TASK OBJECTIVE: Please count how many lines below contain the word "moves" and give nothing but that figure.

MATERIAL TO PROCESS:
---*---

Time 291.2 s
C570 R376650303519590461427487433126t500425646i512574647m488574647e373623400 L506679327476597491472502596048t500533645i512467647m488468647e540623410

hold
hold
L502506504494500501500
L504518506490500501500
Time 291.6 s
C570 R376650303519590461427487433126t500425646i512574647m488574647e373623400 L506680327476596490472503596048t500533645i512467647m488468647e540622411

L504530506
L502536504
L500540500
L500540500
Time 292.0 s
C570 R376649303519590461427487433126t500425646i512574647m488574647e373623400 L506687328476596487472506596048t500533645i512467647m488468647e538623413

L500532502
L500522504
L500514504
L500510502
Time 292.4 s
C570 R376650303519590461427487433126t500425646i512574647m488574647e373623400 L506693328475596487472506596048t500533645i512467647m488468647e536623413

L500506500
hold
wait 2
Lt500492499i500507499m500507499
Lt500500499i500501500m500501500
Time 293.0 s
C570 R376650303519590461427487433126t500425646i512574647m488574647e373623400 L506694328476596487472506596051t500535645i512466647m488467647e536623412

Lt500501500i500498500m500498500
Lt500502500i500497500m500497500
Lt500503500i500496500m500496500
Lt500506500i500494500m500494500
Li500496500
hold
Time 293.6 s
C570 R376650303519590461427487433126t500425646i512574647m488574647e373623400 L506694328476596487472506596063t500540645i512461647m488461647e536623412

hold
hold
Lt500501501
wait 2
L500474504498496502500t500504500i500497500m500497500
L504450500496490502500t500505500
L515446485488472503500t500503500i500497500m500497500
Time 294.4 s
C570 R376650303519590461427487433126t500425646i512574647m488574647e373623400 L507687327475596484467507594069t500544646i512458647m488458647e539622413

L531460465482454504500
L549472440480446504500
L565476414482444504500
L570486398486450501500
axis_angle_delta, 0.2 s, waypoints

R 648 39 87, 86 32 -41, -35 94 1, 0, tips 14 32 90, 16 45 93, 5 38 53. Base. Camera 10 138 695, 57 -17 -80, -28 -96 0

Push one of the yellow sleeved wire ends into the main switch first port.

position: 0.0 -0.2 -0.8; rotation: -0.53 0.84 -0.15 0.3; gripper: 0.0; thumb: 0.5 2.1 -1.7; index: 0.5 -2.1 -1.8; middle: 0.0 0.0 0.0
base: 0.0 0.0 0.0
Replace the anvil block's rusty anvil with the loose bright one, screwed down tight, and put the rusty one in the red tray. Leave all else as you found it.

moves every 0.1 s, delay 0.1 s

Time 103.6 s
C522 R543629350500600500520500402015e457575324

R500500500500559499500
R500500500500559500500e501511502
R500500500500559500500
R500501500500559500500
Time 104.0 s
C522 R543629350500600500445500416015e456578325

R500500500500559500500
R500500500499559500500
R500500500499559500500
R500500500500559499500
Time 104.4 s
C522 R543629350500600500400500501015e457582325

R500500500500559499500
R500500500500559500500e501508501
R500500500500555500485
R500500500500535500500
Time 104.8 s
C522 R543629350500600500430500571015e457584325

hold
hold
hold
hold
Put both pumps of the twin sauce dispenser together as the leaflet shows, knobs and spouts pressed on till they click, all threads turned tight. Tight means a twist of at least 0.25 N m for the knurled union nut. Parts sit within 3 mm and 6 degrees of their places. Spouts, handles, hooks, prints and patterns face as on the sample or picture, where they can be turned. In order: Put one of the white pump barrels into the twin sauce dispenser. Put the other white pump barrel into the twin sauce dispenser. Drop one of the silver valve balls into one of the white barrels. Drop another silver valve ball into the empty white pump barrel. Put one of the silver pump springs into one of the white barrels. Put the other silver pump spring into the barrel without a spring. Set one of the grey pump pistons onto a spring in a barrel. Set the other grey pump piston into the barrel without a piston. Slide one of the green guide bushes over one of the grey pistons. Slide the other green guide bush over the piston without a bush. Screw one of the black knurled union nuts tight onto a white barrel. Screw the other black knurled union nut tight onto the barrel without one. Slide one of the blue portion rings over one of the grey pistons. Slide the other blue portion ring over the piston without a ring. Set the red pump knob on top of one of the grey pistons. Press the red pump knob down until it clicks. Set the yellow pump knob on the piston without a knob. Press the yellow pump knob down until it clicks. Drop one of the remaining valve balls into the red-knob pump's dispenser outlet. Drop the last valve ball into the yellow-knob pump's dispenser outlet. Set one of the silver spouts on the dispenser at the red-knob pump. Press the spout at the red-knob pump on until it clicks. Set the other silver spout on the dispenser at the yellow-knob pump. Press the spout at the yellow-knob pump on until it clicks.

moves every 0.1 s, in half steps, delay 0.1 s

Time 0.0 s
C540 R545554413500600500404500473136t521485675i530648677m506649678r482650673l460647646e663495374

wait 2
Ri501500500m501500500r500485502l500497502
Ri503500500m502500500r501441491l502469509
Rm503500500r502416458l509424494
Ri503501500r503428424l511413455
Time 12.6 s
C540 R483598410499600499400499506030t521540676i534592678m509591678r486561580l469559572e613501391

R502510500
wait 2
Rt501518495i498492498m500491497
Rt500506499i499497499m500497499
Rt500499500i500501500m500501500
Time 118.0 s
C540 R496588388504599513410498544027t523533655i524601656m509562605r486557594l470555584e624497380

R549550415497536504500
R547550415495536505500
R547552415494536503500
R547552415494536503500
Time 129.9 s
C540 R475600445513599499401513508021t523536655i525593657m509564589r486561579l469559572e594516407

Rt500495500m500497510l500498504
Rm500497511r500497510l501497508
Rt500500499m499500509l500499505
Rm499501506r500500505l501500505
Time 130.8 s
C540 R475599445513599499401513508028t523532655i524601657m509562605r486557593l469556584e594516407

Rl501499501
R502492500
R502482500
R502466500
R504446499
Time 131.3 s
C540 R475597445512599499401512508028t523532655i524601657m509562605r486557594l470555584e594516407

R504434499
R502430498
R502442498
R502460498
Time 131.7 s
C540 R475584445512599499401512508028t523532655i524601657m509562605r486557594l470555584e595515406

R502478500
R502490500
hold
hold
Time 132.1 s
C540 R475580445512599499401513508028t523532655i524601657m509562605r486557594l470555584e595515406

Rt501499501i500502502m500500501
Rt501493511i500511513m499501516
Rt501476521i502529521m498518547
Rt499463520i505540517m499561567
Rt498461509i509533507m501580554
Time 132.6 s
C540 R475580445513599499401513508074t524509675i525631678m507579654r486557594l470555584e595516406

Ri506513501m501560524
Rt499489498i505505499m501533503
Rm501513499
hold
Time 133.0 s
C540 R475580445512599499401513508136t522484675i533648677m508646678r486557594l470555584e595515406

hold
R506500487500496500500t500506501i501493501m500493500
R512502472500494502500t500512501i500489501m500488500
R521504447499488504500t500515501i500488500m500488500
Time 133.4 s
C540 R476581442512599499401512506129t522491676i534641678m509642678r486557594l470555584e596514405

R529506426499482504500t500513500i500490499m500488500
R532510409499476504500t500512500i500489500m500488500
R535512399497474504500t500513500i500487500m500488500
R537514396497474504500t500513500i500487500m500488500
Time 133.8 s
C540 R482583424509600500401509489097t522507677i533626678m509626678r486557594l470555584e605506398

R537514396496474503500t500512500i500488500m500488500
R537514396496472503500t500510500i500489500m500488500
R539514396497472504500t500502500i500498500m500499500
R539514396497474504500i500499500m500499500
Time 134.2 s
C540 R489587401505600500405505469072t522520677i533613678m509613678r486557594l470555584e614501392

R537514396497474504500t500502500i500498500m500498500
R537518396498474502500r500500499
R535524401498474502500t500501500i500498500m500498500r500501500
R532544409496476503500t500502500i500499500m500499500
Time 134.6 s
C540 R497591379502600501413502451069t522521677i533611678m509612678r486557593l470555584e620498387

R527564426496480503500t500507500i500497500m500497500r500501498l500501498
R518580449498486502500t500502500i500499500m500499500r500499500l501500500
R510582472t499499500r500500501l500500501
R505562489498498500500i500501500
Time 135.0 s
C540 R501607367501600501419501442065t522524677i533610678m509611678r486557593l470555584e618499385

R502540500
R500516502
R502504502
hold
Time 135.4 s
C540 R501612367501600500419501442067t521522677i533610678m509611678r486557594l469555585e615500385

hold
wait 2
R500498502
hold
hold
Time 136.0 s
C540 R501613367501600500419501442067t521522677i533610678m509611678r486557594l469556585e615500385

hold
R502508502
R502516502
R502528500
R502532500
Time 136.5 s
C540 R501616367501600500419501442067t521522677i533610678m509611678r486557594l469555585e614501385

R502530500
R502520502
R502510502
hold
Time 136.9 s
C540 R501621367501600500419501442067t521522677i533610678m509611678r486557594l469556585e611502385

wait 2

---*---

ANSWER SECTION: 2